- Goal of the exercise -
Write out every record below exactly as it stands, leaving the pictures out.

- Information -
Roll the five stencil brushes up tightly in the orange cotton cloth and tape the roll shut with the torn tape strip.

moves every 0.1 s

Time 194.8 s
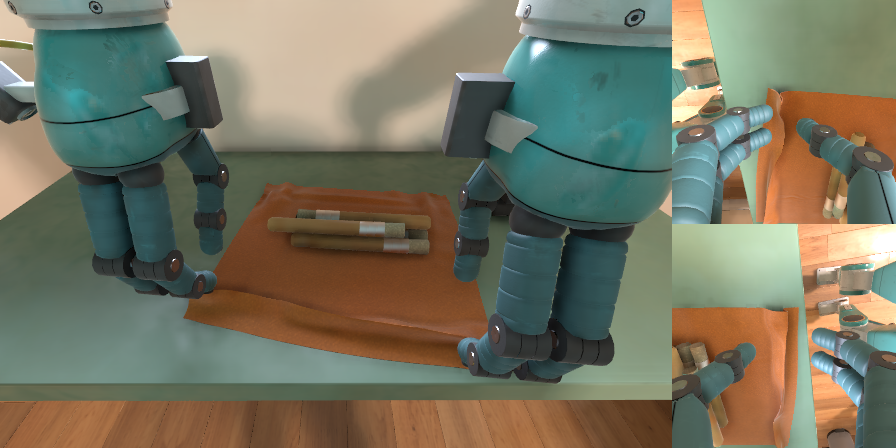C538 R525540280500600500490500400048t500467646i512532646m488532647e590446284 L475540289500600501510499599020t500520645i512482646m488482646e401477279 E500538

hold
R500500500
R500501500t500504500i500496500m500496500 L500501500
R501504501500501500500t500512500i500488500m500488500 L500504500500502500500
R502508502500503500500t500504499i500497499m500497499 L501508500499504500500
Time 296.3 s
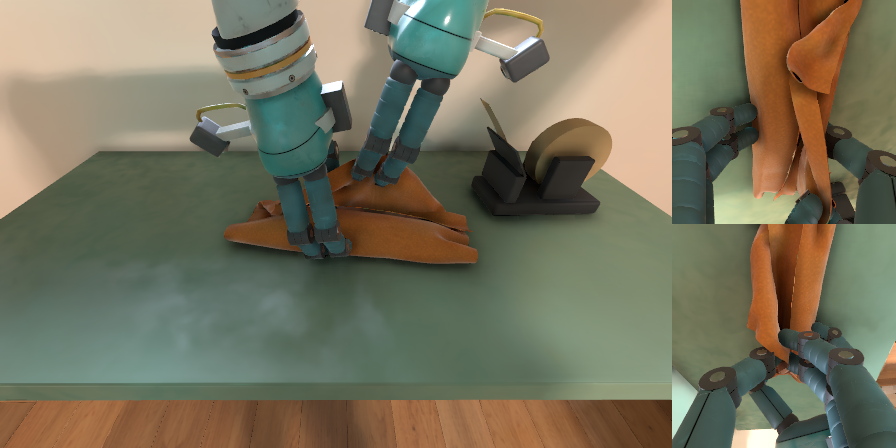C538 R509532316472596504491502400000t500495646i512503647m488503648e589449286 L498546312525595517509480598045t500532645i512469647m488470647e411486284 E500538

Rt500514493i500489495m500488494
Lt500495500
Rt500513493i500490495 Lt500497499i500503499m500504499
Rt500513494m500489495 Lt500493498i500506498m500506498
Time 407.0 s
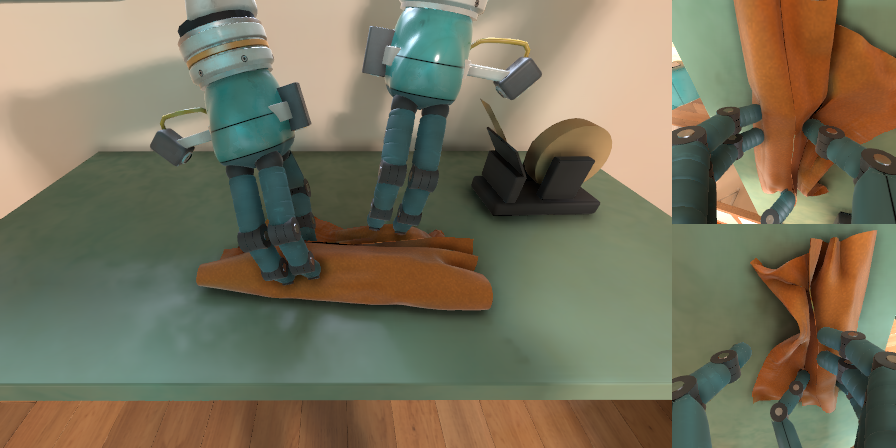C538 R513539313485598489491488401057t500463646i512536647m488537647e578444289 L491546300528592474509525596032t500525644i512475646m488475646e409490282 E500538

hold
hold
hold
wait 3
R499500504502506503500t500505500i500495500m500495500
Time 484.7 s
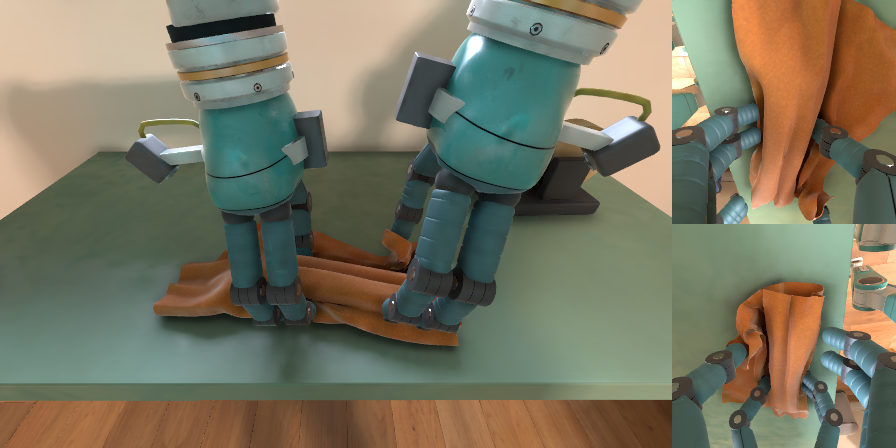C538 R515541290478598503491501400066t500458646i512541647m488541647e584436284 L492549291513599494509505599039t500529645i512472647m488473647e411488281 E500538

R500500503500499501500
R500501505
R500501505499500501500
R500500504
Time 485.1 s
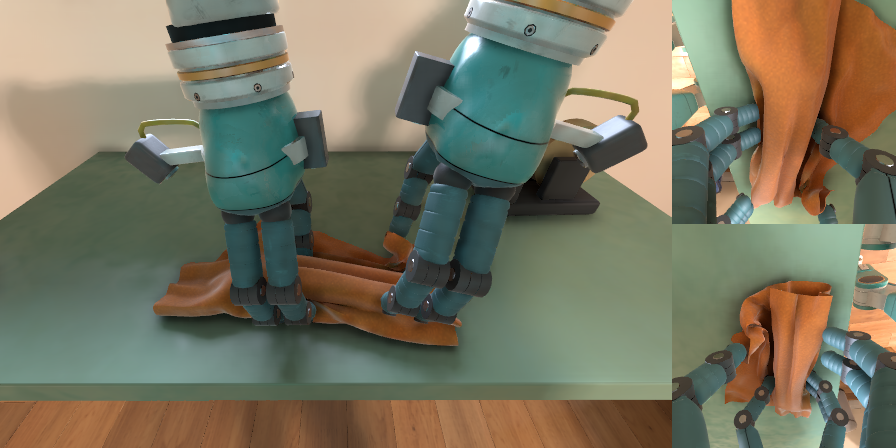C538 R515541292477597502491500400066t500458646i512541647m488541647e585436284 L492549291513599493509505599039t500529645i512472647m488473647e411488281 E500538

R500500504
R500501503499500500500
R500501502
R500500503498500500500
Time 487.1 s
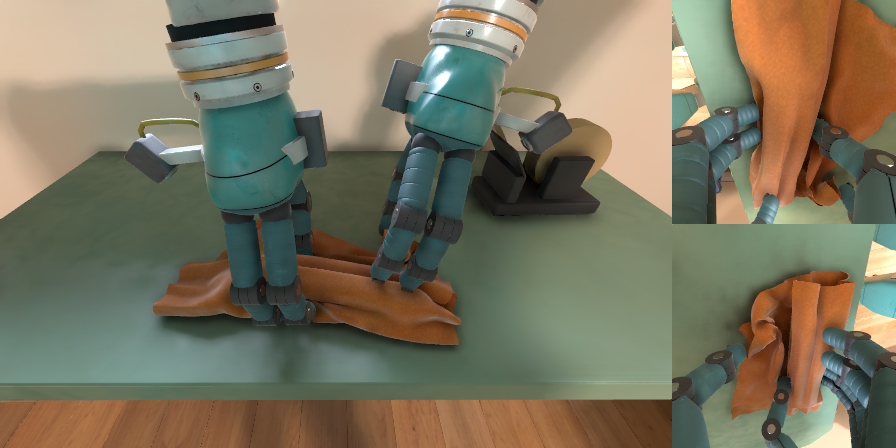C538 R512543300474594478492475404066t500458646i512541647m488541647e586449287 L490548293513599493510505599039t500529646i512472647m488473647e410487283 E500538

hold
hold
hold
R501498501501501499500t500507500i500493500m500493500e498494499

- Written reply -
Roll the five stencil brushes up tightly in the orange cotton cloth and tape the roll shut with the torn tape strip.

moves every 0.1 s

Time 194.8 s
C538 R525540280500600500490500400048t500467646i512532646m488532647e590446284 L475540289500600501510499599020t500520645i512482646m488482646e401477279 E500538

hold
R500500500
R500501500t500504500i500496500m500496500 L500501500
R501504501500501500500t500512500i500488500m500488500 L500504500500502500500
R502508502500503500500t500504499i500497499m500497499 L501508500499504500500
Time 296.3 s
C538 R509532316472596504491502400000t500495646i512503647m488503648e589449286 L498546312525595517509480598045t500532645i512469647m488470647e411486284 E500538

Rt500514493i500489495m500488494
Lt500495500
Rt500513493i500490495 Lt500497499i500503499m500504499
Rt500513494m500489495 Lt500493498i500506498m500506498
Time 407.0 s
C538 R513539313485598489491488401057t500463646i512536647m488537647e578444289 L491546300528592474509525596032t500525644i512475646m488475646e409490282 E500538

hold
hold
hold
wait 3
R499500504502506503500t500505500i500495500m500495500
Time 484.7 s
C538 R515541290478598503491501400066t500458646i512541647m488541647e584436284 L492549291513599494509505599039t500529645i512472647m488473647e411488281 E500538

R500500503500499501500
R500501505
R500501505499500501500
R500500504
Time 485.1 s
C538 R515541292477597502491500400066t500458646i512541647m488541647e585436284 L492549291513599493509505599039t500529645i512472647m488473647e411488281 E500538

R500500504
R500501503499500500500
R500501502
R500500503498500500500
Time 487.1 s
C538 R512543300474594478492475404066t500458646i512541647m488541647e586449287 L490548293513599493510505599039t500529646i512472647m488473647e410487283 E500538

hold
hold
hold
R501498501501501499500t500507500i500493500m500493500e498494499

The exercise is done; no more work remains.